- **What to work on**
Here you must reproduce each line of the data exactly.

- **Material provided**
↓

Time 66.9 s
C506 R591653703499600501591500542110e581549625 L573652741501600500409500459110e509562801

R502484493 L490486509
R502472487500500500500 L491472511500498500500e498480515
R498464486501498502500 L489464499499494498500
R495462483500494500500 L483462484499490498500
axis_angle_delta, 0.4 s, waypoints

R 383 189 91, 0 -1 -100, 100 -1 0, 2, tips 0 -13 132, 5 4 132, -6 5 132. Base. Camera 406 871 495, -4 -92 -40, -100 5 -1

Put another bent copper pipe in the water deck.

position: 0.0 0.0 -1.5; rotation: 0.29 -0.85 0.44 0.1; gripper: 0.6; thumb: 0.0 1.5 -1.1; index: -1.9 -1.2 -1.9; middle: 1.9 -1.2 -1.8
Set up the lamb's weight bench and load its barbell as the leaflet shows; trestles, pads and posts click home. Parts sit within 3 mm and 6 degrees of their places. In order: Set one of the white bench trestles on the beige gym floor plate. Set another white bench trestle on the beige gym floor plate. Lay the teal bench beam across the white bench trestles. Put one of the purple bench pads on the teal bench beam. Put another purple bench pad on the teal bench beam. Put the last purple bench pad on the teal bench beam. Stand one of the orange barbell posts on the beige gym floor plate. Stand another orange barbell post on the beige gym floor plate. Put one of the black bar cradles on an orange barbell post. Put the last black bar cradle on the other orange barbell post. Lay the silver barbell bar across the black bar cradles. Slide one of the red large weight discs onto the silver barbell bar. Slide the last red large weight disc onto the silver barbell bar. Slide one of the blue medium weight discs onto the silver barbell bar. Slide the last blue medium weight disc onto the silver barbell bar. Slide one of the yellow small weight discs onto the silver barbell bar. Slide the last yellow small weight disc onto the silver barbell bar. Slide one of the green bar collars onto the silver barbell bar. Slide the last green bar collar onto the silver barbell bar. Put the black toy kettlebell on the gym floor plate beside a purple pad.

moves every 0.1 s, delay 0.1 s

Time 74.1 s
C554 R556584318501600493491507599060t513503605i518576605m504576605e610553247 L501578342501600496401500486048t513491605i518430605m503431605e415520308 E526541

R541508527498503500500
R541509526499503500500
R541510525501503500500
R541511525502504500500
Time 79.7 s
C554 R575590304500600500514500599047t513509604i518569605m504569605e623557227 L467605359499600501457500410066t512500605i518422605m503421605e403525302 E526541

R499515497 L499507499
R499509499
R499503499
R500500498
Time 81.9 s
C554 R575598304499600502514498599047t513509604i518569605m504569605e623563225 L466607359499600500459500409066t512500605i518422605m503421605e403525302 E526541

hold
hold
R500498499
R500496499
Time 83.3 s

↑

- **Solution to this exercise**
Time 66.9 s
C506 R591653703499600501591500542110e581549625 L573652741501600500409500459110e509562801

R502484493 L490486509
R502472487500500500500 L491472511500498500500e498480515
R498464486501498502500 L489464499499494498500
R495462483500494500500 L483462484499490498500
axis_angle_delta, 0.4 s, waypoints

R 383 189 91, 0 -1 -100, 100 -1 0, 2, tips 0 -13 132, 5 4 132, -6 5 132. Base. Camera 406 871 495, -4 -92 -40, -100 5 -1

Put another bent copper pipe in the water deck.

position: 0.0 0.0 -1.5; rotation: 0.29 -0.85 0.44 0.1; gripper: 0.6; thumb: 0.0 1.5 -1.1; index: -1.9 -1.2 -1.9; middle: 1.9 -1.2 -1.8
Set up the lamb's weight bench and load its barbell as the leaflet shows; trestles, pads and posts click home. Parts sit within 3 mm and 6 degrees of their places. In order: Set one of the white bench trestles on the beige gym floor plate. Set another white bench trestle on the beige gym floor plate. Lay the teal bench beam across the white bench trestles. Put one of the purple bench pads on the teal bench beam. Put another purple bench pad on the teal bench beam. Put the last purple bench pad on the teal bench beam. Stand one of the orange barbell posts on the beige gym floor plate. Stand another orange barbell post on the beige gym floor plate. Put one of the black bar cradles on an orange barbell post. Put the last black bar cradle on the other orange barbell post. Lay the silver barbell bar across the black bar cradles. Slide one of the red large weight discs onto the silver barbell bar. Slide the last red large weight disc onto the silver barbell bar. Slide one of the blue medium weight discs onto the silver barbell bar. Slide the last blue medium weight disc onto the silver barbell bar. Slide one of the yellow small weight discs onto the silver barbell bar. Slide the last yellow small weight disc onto the silver barbell bar. Slide one of the green bar collars onto the silver barbell bar. Slide the last green bar collar onto the silver barbell bar. Put the black toy kettlebell on the gym floor plate beside a purple pad.

moves every 0.1 s, delay 0.1 s

Time 74.1 s
C554 R556584318501600493491507599060t513503605i518576605m504576605e610553247 L501578342501600496401500486048t513491605i518430605m503431605e415520308 E526541

R541508527498503500500
R541509526499503500500
R541510525501503500500
R541511525502504500500
Time 79.7 s
C554 R575590304500600500514500599047t513509604i518569605m504569605e623557227 L467605359499600501457500410066t512500605i518422605m503421605e403525302 E526541

R499515497 L499507499
R499509499
R499503499
R500500498
Time 81.9 s
C554 R575598304499600502514498599047t513509604i518569605m504569605e623563225 L466607359499600500459500409066t512500605i518422605m503421605e403525302 E526541

hold
hold
R500498499
R500496499
Time 83.3 s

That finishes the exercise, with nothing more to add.